Jenny Phillips, 52, lives in Woodridge, Illinois. She has a sister, two brothers (including her twin) and nieces and nephews. An army veteran, she has been a dispatcher for the Illinois State Police for 17 years. She was diagnosed with pulmonary hypertension (PH) in November 2019. She shared her story on Facebook on Rare Disease Day in February. This version is edited for style and clarity:
The purpose of this post is not to put a spotlight on me but on a rare and incurable disease. I have been hesitant to make a post about my current health diagnosis, but I think I have finally come to terms (mostly) with what I’ve been going through, and I wanted to bring awareness to it. If I can help even one person by bringing awareness to it, I’ve helped. This disease is unknown to many people, including a lot of doctors.

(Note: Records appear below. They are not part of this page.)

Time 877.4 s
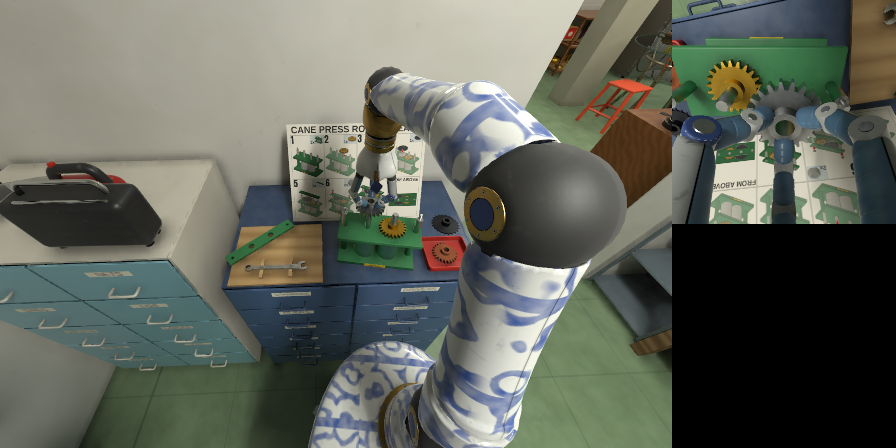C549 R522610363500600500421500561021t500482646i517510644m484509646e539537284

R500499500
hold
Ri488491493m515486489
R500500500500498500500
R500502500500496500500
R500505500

For quite a while, years even, I experienced extreme shortness of breath, inability to walk short distances without having to stop to catch my breath, and inability to climb steps without becoming extremely winded and fatigued all of the time. In the past, I had been in pretty good shape. But since becoming a police dispatcher, I had put on quite a bit of weight and wasn’t as active. I knew I was out of shape, but I didn’t think I was that out of shape! I had also been experiencing nausea and vomiting most mornings, which I found out later was due to fluid retention putting pressure on my organs. I lost 50 pounds.
I went to see a few different doctors, and in November 2019, one angel doctor took the time to really listen to me and sent me to get an echocardiogram. My echo discovered the right side of my heart was enlarged. I had heart failure. I was immediately admitted into the emergency room (on my mom’s birthday), which resulted in a four-day stay in the hospital. I had almost every imaginable test run on me.
The diagnosis was pulmonary arterial hypertension (PAH), which means high blood pressure in the lungs. It’s a lung disease that causes the pulmonary arteries to thicken, so the body can’t get the oxygen it needs, and the heart has to work much harder to pump blood through the lungs. This extra work damages the heart, causing PH patients to experience breathlessness, fatigue and fainting from everyday activities. PH is a progressive disease for which there is currently no cure. It affects people of every age, ethnic background and gender. Doctors don’t know how some patients get it. (For some it’s heredity, and for others, it’s from other existing health issues.)
I was quickly set up with a pulmonary and cardiac specialist who put me on numerous medications. I went through this experience with little help from family and friends because I’ve never been one to ask for help or handouts. The whole process, from the hospital to diagnosis, to first appointments and getting approved medications in place, took over two months. I was afraid, confused, frustrated and crying a lot. I think when people can’t see what is wrong with you, they think there is nothing really wrong with you.
Right now, I am on three medications, including a breathing treatment several times a day and a diuretic.
The goal is to keep this disease from progressing. Again, there is no cure. I can try only to maintain a normal life. I have a long road ahead of me, but one day at a time, right?